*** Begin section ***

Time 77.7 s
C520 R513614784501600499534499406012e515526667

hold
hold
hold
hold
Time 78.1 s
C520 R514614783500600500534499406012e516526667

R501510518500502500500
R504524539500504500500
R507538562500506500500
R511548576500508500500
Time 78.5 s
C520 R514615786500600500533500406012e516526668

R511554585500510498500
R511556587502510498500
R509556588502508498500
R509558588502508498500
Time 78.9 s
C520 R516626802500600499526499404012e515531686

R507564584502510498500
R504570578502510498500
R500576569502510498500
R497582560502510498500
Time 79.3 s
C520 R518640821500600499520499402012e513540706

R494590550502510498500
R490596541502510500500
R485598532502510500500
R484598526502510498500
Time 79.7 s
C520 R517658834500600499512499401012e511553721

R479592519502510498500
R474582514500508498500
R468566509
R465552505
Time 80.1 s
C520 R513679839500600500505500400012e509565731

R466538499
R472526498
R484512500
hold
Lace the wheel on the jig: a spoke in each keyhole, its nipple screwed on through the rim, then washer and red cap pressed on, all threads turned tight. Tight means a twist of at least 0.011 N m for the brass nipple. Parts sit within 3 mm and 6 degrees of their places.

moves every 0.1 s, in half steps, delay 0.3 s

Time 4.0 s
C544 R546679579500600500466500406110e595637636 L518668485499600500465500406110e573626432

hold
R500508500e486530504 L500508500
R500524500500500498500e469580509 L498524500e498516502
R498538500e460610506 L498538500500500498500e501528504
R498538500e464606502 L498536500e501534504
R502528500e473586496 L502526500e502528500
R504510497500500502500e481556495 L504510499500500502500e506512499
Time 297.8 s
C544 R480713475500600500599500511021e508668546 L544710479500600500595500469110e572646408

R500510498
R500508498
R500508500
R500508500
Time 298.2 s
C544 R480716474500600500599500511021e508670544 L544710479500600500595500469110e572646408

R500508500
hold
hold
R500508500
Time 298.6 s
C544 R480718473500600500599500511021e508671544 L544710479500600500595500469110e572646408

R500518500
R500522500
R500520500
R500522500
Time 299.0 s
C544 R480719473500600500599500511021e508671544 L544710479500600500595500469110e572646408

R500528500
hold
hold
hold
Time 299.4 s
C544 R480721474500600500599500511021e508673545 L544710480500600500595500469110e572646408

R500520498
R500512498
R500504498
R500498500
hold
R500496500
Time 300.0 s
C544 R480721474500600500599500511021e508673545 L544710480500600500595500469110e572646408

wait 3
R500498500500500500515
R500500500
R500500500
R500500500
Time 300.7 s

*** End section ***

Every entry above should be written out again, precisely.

Time 77.7 s
C520 R513614784501600499534499406012e515526667

hold
hold
hold
hold
Time 78.1 s
C520 R514614783500600500534499406012e516526667

R501510518500502500500
R504524539500504500500
R507538562500506500500
R511548576500508500500
Time 78.5 s
C520 R514615786500600500533500406012e516526668

R511554585500510498500
R511556587502510498500
R509556588502508498500
R509558588502508498500
Time 78.9 s
C520 R516626802500600499526499404012e515531686

R507564584502510498500
R504570578502510498500
R500576569502510498500
R497582560502510498500
Time 79.3 s
C520 R518640821500600499520499402012e513540706

R494590550502510498500
R490596541502510500500
R485598532502510500500
R484598526502510498500
Time 79.7 s
C520 R517658834500600499512499401012e511553721

R479592519502510498500
R474582514500508498500
R468566509
R465552505
Time 80.1 s
C520 R513679839500600500505500400012e509565731

R466538499
R472526498
R484512500
hold
Lace the wheel on the jig: a spoke in each keyhole, its nipple screwed on through the rim, then washer and red cap pressed on, all threads turned tight. Tight means a twist of at least 0.011 N m for the brass nipple. Parts sit within 3 mm and 6 degrees of their places.

moves every 0.1 s, in half steps, delay 0.3 s

Time 4.0 s
C544 R546679579500600500466500406110e595637636 L518668485499600500465500406110e573626432

hold
R500508500e486530504 L500508500
R500524500500500498500e469580509 L498524500e498516502
R498538500e460610506 L498538500500500498500e501528504
R498538500e464606502 L498536500e501534504
R502528500e473586496 L502526500e502528500
R504510497500500502500e481556495 L504510499500500502500e506512499
Time 297.8 s
C544 R480713475500600500599500511021e508668546 L544710479500600500595500469110e572646408

R500510498
R500508498
R500508500
R500508500
Time 298.2 s
C544 R480716474500600500599500511021e508670544 L544710479500600500595500469110e572646408

R500508500
hold
hold
R500508500
Time 298.6 s
C544 R480718473500600500599500511021e508671544 L544710479500600500595500469110e572646408

R500518500
R500522500
R500520500
R500522500
Time 299.0 s
C544 R480719473500600500599500511021e508671544 L544710479500600500595500469110e572646408

R500528500
hold
hold
hold
Time 299.4 s
C544 R480721474500600500599500511021e508673545 L544710480500600500595500469110e572646408

R500520498
R500512498
R500504498
R500498500
hold
R500496500
Time 300.0 s
C544 R480721474500600500599500511021e508673545 L544710480500600500595500469110e572646408

wait 3
R500498500500500500515
R500500500
R500500500
R500500500
Time 300.7 s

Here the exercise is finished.